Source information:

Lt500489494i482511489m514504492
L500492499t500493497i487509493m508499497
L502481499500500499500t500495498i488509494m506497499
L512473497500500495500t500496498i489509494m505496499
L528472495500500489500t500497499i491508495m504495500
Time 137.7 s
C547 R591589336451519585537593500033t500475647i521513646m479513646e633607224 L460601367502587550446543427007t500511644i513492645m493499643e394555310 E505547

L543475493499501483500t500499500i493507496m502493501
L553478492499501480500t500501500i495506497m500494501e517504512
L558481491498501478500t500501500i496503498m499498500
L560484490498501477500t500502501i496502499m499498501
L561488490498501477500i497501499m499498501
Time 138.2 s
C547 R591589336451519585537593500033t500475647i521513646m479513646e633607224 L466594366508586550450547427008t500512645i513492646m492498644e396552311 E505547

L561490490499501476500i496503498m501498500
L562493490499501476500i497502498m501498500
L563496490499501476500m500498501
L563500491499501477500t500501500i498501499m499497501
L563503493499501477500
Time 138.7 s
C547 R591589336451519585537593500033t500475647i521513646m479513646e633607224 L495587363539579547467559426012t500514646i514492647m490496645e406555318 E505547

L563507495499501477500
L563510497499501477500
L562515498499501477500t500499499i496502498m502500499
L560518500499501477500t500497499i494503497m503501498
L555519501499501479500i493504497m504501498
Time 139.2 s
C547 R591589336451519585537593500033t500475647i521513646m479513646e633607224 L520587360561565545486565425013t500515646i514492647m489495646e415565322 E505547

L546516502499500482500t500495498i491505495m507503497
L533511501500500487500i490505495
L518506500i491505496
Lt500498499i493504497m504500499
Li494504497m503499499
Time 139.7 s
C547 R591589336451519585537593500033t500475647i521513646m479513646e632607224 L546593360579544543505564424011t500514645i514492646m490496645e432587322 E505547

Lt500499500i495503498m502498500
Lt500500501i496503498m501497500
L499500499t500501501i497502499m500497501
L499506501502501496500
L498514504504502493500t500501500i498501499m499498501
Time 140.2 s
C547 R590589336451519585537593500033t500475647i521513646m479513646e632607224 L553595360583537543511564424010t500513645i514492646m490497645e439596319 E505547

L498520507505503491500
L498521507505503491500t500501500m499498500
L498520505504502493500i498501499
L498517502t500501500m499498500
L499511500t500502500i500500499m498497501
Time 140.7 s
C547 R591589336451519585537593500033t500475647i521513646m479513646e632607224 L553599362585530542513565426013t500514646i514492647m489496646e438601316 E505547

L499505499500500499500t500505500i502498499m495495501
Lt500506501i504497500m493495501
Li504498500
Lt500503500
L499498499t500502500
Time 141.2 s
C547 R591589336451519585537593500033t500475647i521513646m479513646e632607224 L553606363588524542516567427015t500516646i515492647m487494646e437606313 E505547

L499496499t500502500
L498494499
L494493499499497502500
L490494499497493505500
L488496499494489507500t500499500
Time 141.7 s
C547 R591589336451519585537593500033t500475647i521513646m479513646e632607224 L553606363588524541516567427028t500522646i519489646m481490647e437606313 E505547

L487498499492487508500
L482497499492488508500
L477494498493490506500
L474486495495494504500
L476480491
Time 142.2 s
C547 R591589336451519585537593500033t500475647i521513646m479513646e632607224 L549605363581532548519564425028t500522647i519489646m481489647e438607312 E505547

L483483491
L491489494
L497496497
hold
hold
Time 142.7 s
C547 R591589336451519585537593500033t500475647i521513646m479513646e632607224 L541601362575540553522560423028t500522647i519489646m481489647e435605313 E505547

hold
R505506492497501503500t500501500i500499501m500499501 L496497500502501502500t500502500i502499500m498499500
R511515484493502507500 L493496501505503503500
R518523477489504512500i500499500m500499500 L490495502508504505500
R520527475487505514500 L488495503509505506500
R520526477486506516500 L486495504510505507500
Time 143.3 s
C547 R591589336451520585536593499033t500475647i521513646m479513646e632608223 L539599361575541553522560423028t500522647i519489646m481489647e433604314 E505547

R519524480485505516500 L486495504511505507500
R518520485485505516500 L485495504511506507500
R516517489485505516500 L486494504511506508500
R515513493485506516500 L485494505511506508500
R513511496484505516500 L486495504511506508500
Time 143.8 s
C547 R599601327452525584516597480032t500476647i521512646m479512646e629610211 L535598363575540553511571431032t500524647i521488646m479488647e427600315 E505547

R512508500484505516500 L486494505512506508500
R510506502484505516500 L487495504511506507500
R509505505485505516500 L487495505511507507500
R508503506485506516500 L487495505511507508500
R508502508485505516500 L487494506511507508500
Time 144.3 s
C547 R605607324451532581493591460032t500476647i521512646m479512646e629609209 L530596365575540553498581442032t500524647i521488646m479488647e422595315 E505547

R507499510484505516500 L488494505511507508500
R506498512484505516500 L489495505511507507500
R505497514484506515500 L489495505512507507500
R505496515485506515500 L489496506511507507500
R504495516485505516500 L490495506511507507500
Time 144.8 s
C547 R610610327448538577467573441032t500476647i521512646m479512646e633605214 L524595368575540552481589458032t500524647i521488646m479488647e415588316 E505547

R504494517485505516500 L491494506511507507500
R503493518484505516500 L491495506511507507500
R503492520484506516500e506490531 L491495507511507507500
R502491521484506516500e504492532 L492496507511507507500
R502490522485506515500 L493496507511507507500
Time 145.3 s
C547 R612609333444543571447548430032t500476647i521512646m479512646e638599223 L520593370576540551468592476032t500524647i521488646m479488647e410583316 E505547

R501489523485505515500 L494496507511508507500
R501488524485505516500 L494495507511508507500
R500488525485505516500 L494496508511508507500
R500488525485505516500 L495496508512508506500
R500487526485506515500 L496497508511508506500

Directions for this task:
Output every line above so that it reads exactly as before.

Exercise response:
Lt500489494i482511489m514504492
L500492499t500493497i487509493m508499497
L502481499500500499500t500495498i488509494m506497499
L512473497500500495500t500496498i489509494m505496499
L528472495500500489500t500497499i491508495m504495500
Time 137.7 s
C547 R591589336451519585537593500033t500475647i521513646m479513646e633607224 L460601367502587550446543427007t500511644i513492645m493499643e394555310 E505547

L543475493499501483500t500499500i493507496m502493501
L553478492499501480500t500501500i495506497m500494501e517504512
L558481491498501478500t500501500i496503498m499498500
L560484490498501477500t500502501i496502499m499498501
L561488490498501477500i497501499m499498501
Time 138.2 s
C547 R591589336451519585537593500033t500475647i521513646m479513646e633607224 L466594366508586550450547427008t500512645i513492646m492498644e396552311 E505547

L561490490499501476500i496503498m501498500
L562493490499501476500i497502498m501498500
L563496490499501476500m500498501
L563500491499501477500t500501500i498501499m499497501
L563503493499501477500
Time 138.7 s
C547 R591589336451519585537593500033t500475647i521513646m479513646e633607224 L495587363539579547467559426012t500514646i514492647m490496645e406555318 E505547

L563507495499501477500
L563510497499501477500
L562515498499501477500t500499499i496502498m502500499
L560518500499501477500t500497499i494503497m503501498
L555519501499501479500i493504497m504501498
Time 139.2 s
C547 R591589336451519585537593500033t500475647i521513646m479513646e633607224 L520587360561565545486565425013t500515646i514492647m489495646e415565322 E505547

L546516502499500482500t500495498i491505495m507503497
L533511501500500487500i490505495
L518506500i491505496
Lt500498499i493504497m504500499
Li494504497m503499499
Time 139.7 s
C547 R591589336451519585537593500033t500475647i521513646m479513646e632607224 L546593360579544543505564424011t500514645i514492646m490496645e432587322 E505547

Lt500499500i495503498m502498500
Lt500500501i496503498m501497500
L499500499t500501501i497502499m500497501
L499506501502501496500
L498514504504502493500t500501500i498501499m499498501
Time 140.2 s
C547 R590589336451519585537593500033t500475647i521513646m479513646e632607224 L553595360583537543511564424010t500513645i514492646m490497645e439596319 E505547

L498520507505503491500
L498521507505503491500t500501500m499498500
L498520505504502493500i498501499
L498517502t500501500m499498500
L499511500t500502500i500500499m498497501
Time 140.7 s
C547 R591589336451519585537593500033t500475647i521513646m479513646e632607224 L553599362585530542513565426013t500514646i514492647m489496646e438601316 E505547

L499505499500500499500t500505500i502498499m495495501
Lt500506501i504497500m493495501
Li504498500
Lt500503500
L499498499t500502500
Time 141.2 s
C547 R591589336451519585537593500033t500475647i521513646m479513646e632607224 L553606363588524542516567427015t500516646i515492647m487494646e437606313 E505547

L499496499t500502500
L498494499
L494493499499497502500
L490494499497493505500
L488496499494489507500t500499500
Time 141.7 s
C547 R591589336451519585537593500033t500475647i521513646m479513646e632607224 L553606363588524541516567427028t500522646i519489646m481490647e437606313 E505547

L487498499492487508500
L482497499492488508500
L477494498493490506500
L474486495495494504500
L476480491
Time 142.2 s
C547 R591589336451519585537593500033t500475647i521513646m479513646e632607224 L549605363581532548519564425028t500522647i519489646m481489647e438607312 E505547

L483483491
L491489494
L497496497
hold
hold
Time 142.7 s
C547 R591589336451519585537593500033t500475647i521513646m479513646e632607224 L541601362575540553522560423028t500522647i519489646m481489647e435605313 E505547

hold
R505506492497501503500t500501500i500499501m500499501 L496497500502501502500t500502500i502499500m498499500
R511515484493502507500 L493496501505503503500
R518523477489504512500i500499500m500499500 L490495502508504505500
R520527475487505514500 L488495503509505506500
R520526477486506516500 L486495504510505507500
Time 143.3 s
C547 R591589336451520585536593499033t500475647i521513646m479513646e632608223 L539599361575541553522560423028t500522647i519489646m481489647e433604314 E505547

R519524480485505516500 L486495504511505507500
R518520485485505516500 L485495504511506507500
R516517489485505516500 L486494504511506508500
R515513493485506516500 L485494505511506508500
R513511496484505516500 L486495504511506508500
Time 143.8 s
C547 R599601327452525584516597480032t500476647i521512646m479512646e629610211 L535598363575540553511571431032t500524647i521488646m479488647e427600315 E505547

R512508500484505516500 L486494505512506508500
R510506502484505516500 L487495504511506507500
R509505505485505516500 L487495505511507507500
R508503506485506516500 L487495505511507508500
R508502508485505516500 L487494506511507508500
Time 144.3 s
C547 R605607324451532581493591460032t500476647i521512646m479512646e629609209 L530596365575540553498581442032t500524647i521488646m479488647e422595315 E505547

R507499510484505516500 L488494505511507508500
R506498512484505516500 L489495505511507507500
R505497514484506515500 L489495505512507507500
R505496515485506515500 L489496506511507507500
R504495516485505516500 L490495506511507507500
Time 144.8 s
C547 R610610327448538577467573441032t500476647i521512646m479512646e633605214 L524595368575540552481589458032t500524647i521488646m479488647e415588316 E505547

R504494517485505516500 L491494506511507507500
R503493518484505516500 L491495506511507507500
R503492520484506516500e506490531 L491495507511507507500
R502491521484506516500e504492532 L492496507511507507500
R502490522485506515500 L493496507511507507500
Time 145.3 s
C547 R612609333444543571447548430032t500476647i521512646m479512646e638599223 L520593370576540551468592476032t500524647i521488646m479488647e410583316 E505547

R501489523485505515500 L494496507511508507500
R501488524485505516500 L494495507511508507500
R500488525485505516500 L494496508511508507500
R500488525485505516500 L495496508512508506500
R500487526485506515500 L496497508511508506500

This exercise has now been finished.